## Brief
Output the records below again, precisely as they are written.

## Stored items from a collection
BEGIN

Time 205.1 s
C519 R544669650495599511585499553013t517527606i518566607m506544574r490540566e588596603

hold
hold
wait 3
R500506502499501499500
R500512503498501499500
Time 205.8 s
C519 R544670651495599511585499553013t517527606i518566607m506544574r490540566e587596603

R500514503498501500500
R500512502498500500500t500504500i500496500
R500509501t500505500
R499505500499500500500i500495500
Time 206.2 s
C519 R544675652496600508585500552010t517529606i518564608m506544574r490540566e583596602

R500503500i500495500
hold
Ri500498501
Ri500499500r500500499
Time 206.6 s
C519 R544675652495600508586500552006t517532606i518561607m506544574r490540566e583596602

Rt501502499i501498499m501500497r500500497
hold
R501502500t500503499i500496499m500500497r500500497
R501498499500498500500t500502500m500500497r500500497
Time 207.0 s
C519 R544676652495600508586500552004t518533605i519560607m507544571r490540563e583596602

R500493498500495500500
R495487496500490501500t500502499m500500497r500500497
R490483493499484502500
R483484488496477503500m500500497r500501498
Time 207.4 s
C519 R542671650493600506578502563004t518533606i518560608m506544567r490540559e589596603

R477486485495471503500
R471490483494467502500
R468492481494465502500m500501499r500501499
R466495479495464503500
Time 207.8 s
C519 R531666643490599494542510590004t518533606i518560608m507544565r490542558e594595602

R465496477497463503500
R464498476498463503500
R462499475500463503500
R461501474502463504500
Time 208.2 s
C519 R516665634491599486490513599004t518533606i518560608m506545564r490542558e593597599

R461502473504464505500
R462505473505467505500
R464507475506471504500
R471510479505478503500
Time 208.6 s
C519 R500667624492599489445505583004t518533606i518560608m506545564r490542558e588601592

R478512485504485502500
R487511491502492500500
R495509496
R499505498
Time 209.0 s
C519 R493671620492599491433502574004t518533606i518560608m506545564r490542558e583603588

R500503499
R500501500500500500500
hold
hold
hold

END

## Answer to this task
Time 205.1 s
C519 R544669650495599511585499553013t517527606i518566607m506544574r490540566e588596603

hold
hold
wait 3
R500506502499501499500
R500512503498501499500
Time 205.8 s
C519 R544670651495599511585499553013t517527606i518566607m506544574r490540566e587596603

R500514503498501500500
R500512502498500500500t500504500i500496500
R500509501t500505500
R499505500499500500500i500495500
Time 206.2 s
C519 R544675652496600508585500552010t517529606i518564608m506544574r490540566e583596602

R500503500i500495500
hold
Ri500498501
Ri500499500r500500499
Time 206.6 s
C519 R544675652495600508586500552006t517532606i518561607m506544574r490540566e583596602

Rt501502499i501498499m501500497r500500497
hold
R501502500t500503499i500496499m500500497r500500497
R501498499500498500500t500502500m500500497r500500497
Time 207.0 s
C519 R544676652495600508586500552004t518533605i519560607m507544571r490540563e583596602

R500493498500495500500
R495487496500490501500t500502499m500500497r500500497
R490483493499484502500
R483484488496477503500m500500497r500501498
Time 207.4 s
C519 R542671650493600506578502563004t518533606i518560608m506544567r490540559e589596603

R477486485495471503500
R471490483494467502500
R468492481494465502500m500501499r500501499
R466495479495464503500
Time 207.8 s
C519 R531666643490599494542510590004t518533606i518560608m507544565r490542558e594595602

R465496477497463503500
R464498476498463503500
R462499475500463503500
R461501474502463504500
Time 208.2 s
C519 R516665634491599486490513599004t518533606i518560608m506545564r490542558e593597599

R461502473504464505500
R462505473505467505500
R464507475506471504500
R471510479505478503500
Time 208.6 s
C519 R500667624492599489445505583004t518533606i518560608m506545564r490542558e588601592

R478512485504485502500
R487511491502492500500
R495509496
R499505498
Time 209.0 s
C519 R493671620492599491433502574004t518533606i518560608m506545564r490542558e583603588

R500503499
R500501500500500500500
hold
hold
hold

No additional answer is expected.